In the example file shown on the right, the RMA gets the chart data from a web service. When the user clicks the "Export Data" button, The data in the form of an XML file opens in the system's default XML editor.
Because this action requires modifying the PDF beyond what can be enabled with Reader Extensions, it only works in Acrobat Standard or higher, not in Reader.
To accomplish the data export, I used a similar technique to the one I used in my Inter-RMA Communication article to move the data across the JavaScript/ActionScript bridge and set it as a variable in Acrobat that I can later use in a second method. The second method does the actual export.
The Acrobat JavaScript used to save the file is below. The variable "chartData" is a hex encoded version of the XML data file that drives the chart. To make it easier to pass across the JavaScript/ActionScript bridge I first encoded it to Hex in the RMA using ActionScript. This lets me easily use Acrobat's "eval" method without worrying about quote characters or line endings.

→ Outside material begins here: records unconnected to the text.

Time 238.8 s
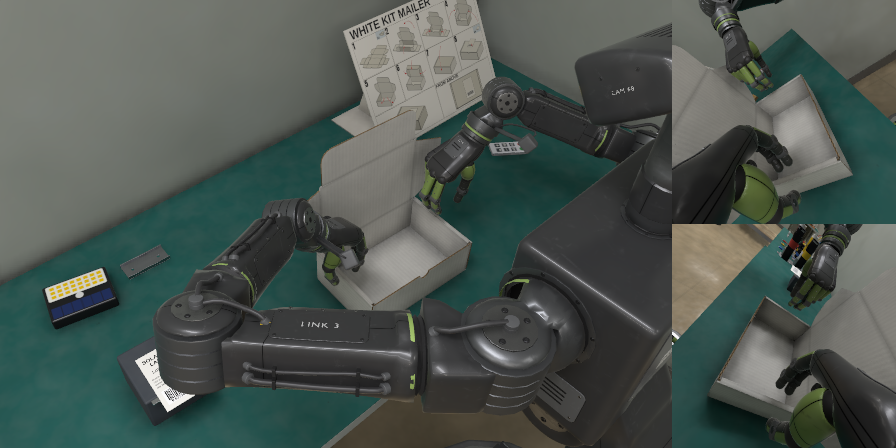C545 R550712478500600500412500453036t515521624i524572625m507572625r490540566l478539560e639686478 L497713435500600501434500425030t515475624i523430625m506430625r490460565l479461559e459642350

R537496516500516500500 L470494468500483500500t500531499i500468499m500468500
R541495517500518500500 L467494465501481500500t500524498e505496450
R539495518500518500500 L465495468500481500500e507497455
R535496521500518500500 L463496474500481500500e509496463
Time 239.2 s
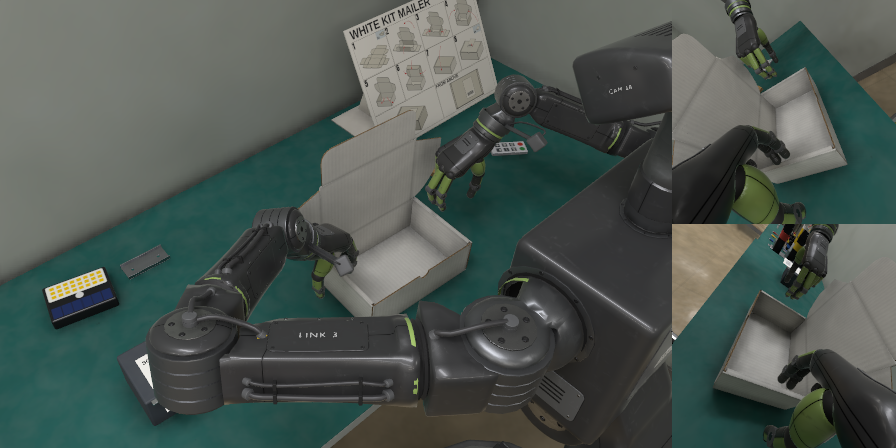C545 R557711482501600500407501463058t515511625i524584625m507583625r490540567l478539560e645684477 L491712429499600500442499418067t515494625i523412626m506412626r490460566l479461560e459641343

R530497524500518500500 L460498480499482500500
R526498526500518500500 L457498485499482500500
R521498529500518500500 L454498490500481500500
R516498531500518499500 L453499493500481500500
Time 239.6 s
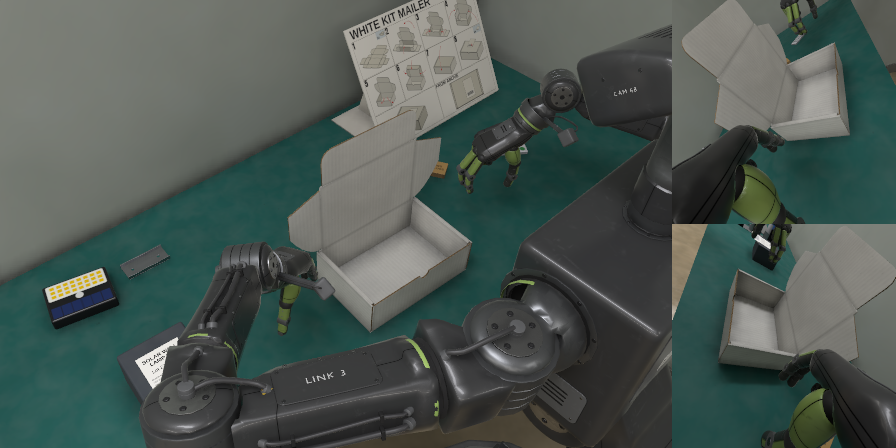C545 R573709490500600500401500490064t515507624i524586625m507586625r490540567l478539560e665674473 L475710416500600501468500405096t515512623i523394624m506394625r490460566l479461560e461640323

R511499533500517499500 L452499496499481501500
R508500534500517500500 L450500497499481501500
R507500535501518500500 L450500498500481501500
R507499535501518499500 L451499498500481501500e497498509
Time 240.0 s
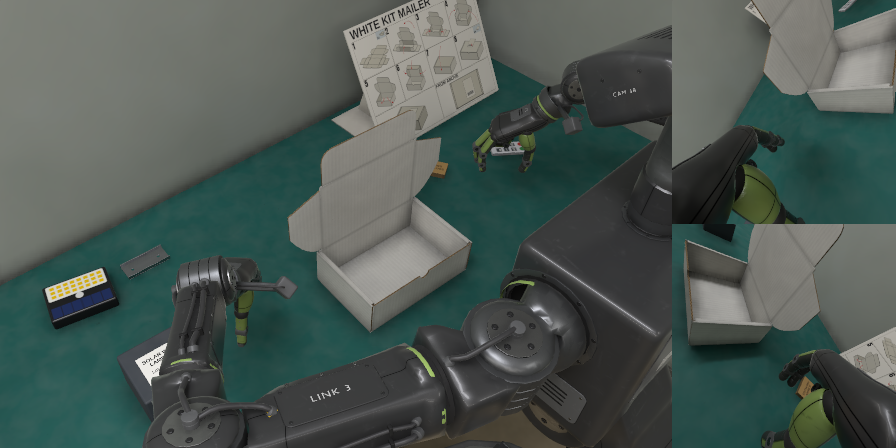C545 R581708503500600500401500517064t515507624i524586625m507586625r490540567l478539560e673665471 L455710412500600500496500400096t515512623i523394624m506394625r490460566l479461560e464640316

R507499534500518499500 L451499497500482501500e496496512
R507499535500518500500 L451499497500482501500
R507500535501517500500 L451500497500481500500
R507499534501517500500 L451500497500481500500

The JavaSCript creates the file as an attachment to the PDF, launches the attachment, and finally deletes it from the PDF file. At this point, you can simply save the exported file to your drive.
function saveDataToAttachment()
{
this.createDataObject("results.xml", decodeFromHex(chartData));
this.exportDataObject({ cName: "results.xml", nLaunch: 2 });
this.removeDataObject("results.xml");
}
Again, just like in the Inter-RMA Communication article, the JavaScript is stored in the RMA and is triggered by an event in the RMA, this time the "Export Data" button.